The controversial clause deals with the procedures to be adopted by a Nigerian wishing to renounce his or her citizenship. The law says for that purpose, the person must be at least 18 years; and if the person is a woman and married, she shall be deemed to be of age.
Ahead of the Senate’s vote to amend the constitution last week, Mr. Ekweremadu’s committee suggested the definition relating to marriage be deleted, and the Senate needed 73 members to approve that proposal.

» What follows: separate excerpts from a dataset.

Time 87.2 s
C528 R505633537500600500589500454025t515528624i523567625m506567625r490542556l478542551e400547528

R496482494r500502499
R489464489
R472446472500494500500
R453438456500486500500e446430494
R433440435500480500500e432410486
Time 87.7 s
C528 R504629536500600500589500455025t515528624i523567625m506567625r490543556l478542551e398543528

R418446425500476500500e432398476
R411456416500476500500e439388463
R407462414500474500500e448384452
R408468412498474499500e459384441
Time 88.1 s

At first vote, that benchmark was met. But a dramatic reversal soon followed after former governor of Zamfara State, Ahmed Yerima, protested the decision as un-Islamic, prompting a second vote in which the Senate secured only 65 members this time, meaning Mr. Yerima won and the section could not be deleted.

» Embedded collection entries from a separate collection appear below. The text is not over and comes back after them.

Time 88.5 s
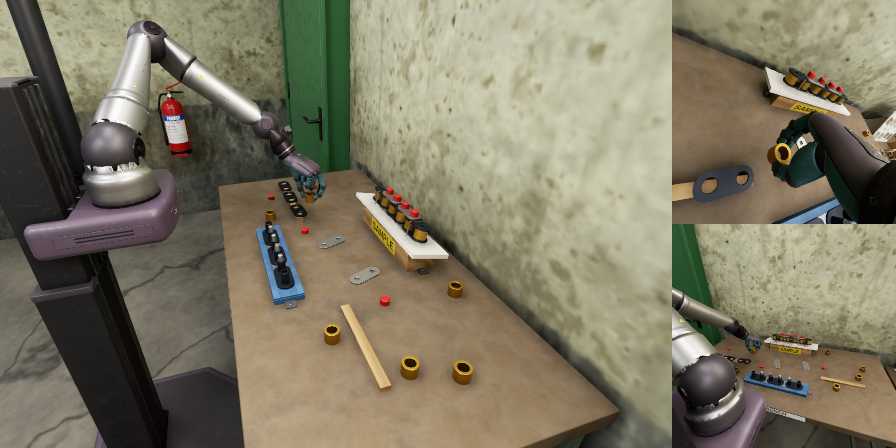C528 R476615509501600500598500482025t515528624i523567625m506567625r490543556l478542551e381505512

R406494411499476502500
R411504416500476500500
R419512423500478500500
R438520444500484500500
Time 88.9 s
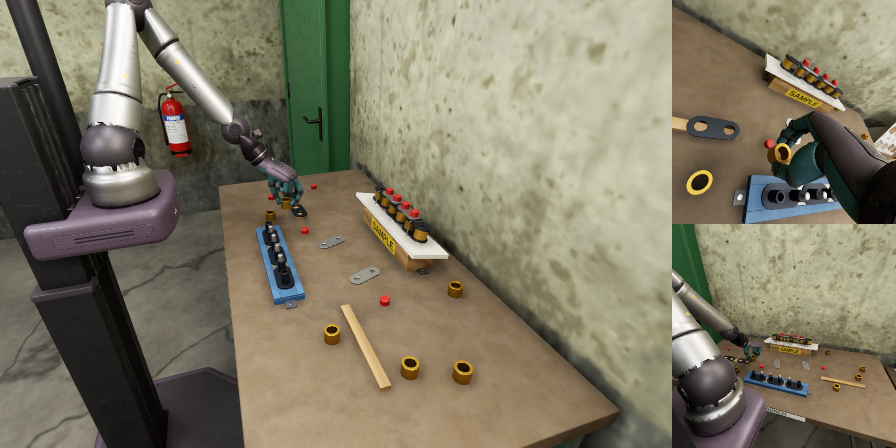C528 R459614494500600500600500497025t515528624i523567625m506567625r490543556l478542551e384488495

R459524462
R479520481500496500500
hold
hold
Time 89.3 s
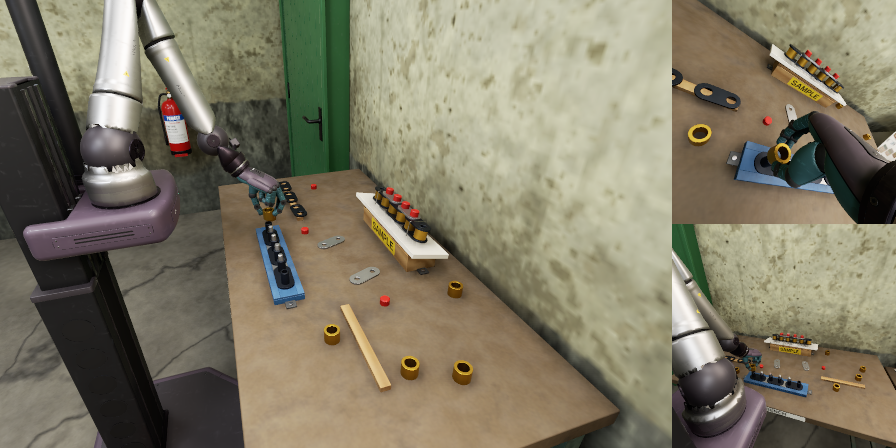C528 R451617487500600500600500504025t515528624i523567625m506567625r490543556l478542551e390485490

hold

A fierce public reaction has interpreted the Senate’s decision as a subtle way of sanctioning underage marriage.
Angry Nigerians, fed by varied interpretations of that section, have used the social media, blogs and editorials to call for a reversal from a Senate whose member-the same Mr. Yerima-once married a 13-year-old girl. Worse, legal experts, as well as prominent female Muslims have disagreed with Mr. Yerima’s interpretation of the Islamic tenet.

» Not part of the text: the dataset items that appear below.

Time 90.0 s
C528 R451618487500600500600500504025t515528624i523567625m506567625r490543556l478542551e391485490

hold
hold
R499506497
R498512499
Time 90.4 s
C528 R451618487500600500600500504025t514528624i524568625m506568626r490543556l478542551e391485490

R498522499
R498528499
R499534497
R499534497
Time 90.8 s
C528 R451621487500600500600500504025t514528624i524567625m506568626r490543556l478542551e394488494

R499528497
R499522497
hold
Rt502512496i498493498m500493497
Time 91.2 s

On Tuesday, dozens of people marched at the National Assembly in protest of the decision, mounting even more pressure. One Senator, Ayo Akinyelure, who voted in support of Mr. Yerima’s argument-that the section be retained-, said on Monday he voted in error.
While the Senate refrained from raising the issue at its session on Tuesday, Mr. Ekweremadu afterwards addressed journalists for nearly half an hour, after the Senate spokesperson, Enyinnaya Abaribe, had separately offered similar explanations.
The Senate said Nigerians had largely misread its good intention at attempting to delist a section that has been in the constitution since 1979.
Mr. Ekweremadu said the Senate’s interest in the removing that part of the law was not even informed by what Nigerians are clamouring against in the first place: child marriage. He said the concern was to remove as it did with section 26, subsection 2(a) any aspect of the constitution that mentions woman or girl in a way that appears discriminatory.
“Section 29(4) (a) has already defined “full age” as age 18 and above. We considered it gender discriminatory and imbalance to place the man and woman on different scales in matters of citizenship renunciation,” he said.
As the amendment of the constitution is a continuous process, the Deputy Senate president said, that section will be revisited. A quicker window of a reversal would be if the House of Representatives acts on the same subject and passes it, requesting the Senate to concur.
But that section is not part of the House’s considerations which was due for voting Tuesday. The House’s voting, billed for Tuesday, was however rescheduled for Wednesday due to faulty electronic voting platform.
Members will now have to vote with new computer tablets they received on Tuesday.